Zhang K, Chai L, Zhang Y, Wang W, Hu X, Kong W, Zhang D, Fan J. Association of childhood and adulthood socioeconomic status with frailty index trajectories: Using five-wave panel data from the China Health and Retirement Longitudinal Study (CHARLS).
Arch Gerontol Geriatr 2025;
131:105780. [PMID:
39955965 DOI:
10.1016/j.archger.2025.105780]
[Citation(s) in RCA: 0] [Impact Index Per Article: 0] [Reference Citation Analysis] [Abstract] [Key Words] [MESH Headings] [Track Full Text] [Journal Information] [Subscribe] [Scholar Register] [Received: 11/28/2024] [Revised: 02/03/2025] [Accepted: 02/07/2025] [Indexed: 02/18/2025]
Abstract
BACKGROUND
The relationship between childhood and adulthood socioeconomic status (SES) and long-term frailty trajectories is unclear. We aimed to assess the frailty index (FI) dynamic trajectories and examine the associations between childhood and adulthood SES and frailty trajectories.
METHODS
We included 7321 participants aged 45 and older from the 2011-2020 China Health and Retirement Longitudinal Study (CHARLS). Six childhood SES factors and four adulthood SES factors were included. Group-based trajectory modelling was used to identify frailty trajectories and multinomial logistic regression was used to assess the association between SES and frailty trajectories.
RESULTS
Three frailty trajectory groups were identified: low-increase trajectory (LT, 59.9 %), moderate-increase trajectory (MT, 31.7 %) and high-increase trajectory (HT, 8.4 %). With the LT group as reference, for childhood SES, participants with an illiterate mother (relative-risk radio [RRR]=1.67, 95 % confidence interval [CI]: 1.10-2.52), having not enough food (1.67, 1.34-2.09), with family's financial situation (2.35, 1.61-3.42) and childhood health status (2.72, 2.09-3.53) worse than others had higher odds of being in the HT group.
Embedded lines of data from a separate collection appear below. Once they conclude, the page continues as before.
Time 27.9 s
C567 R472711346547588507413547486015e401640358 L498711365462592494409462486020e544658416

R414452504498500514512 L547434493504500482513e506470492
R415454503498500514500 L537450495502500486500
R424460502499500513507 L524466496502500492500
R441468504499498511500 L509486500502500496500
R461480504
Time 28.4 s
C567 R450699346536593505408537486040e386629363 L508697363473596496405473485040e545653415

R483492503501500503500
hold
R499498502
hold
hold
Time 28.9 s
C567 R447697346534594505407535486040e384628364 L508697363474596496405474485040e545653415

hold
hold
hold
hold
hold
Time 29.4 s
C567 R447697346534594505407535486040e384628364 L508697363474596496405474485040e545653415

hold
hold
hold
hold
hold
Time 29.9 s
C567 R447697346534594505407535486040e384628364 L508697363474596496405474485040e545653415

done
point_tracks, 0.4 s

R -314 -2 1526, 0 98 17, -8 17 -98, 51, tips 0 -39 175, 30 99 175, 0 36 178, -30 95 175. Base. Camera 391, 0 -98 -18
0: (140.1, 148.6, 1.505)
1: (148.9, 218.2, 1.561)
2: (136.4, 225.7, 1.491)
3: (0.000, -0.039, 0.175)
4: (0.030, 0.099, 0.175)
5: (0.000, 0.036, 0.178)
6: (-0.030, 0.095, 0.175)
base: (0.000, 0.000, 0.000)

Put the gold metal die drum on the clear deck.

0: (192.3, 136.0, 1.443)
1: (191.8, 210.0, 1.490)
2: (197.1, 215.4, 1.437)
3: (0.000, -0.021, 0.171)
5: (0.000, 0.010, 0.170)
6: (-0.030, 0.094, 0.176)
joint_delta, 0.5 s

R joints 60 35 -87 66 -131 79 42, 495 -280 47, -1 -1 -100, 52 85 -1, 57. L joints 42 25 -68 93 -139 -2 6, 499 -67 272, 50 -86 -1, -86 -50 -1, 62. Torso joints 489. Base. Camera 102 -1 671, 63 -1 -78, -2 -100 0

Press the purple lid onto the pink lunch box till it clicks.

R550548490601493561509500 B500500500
For adulthood SES, rural residence (1.86, 1.50-2.31), with an educational level of less than middle school (2.75, 1.83-4.15), had higher odds of being in the HT group. Similar results were found for people of different ages, genders, and residences.
CONCLUSIONS
Participants with lower SES, including maternal and self- low education, childhood hunger, worse family financial and childhood health status are more likely to experience a high-increase FI trajectory, i.e. aging faster. Attention should be paid to reduce early-life social inequalities thus to promote later-time healthy aging.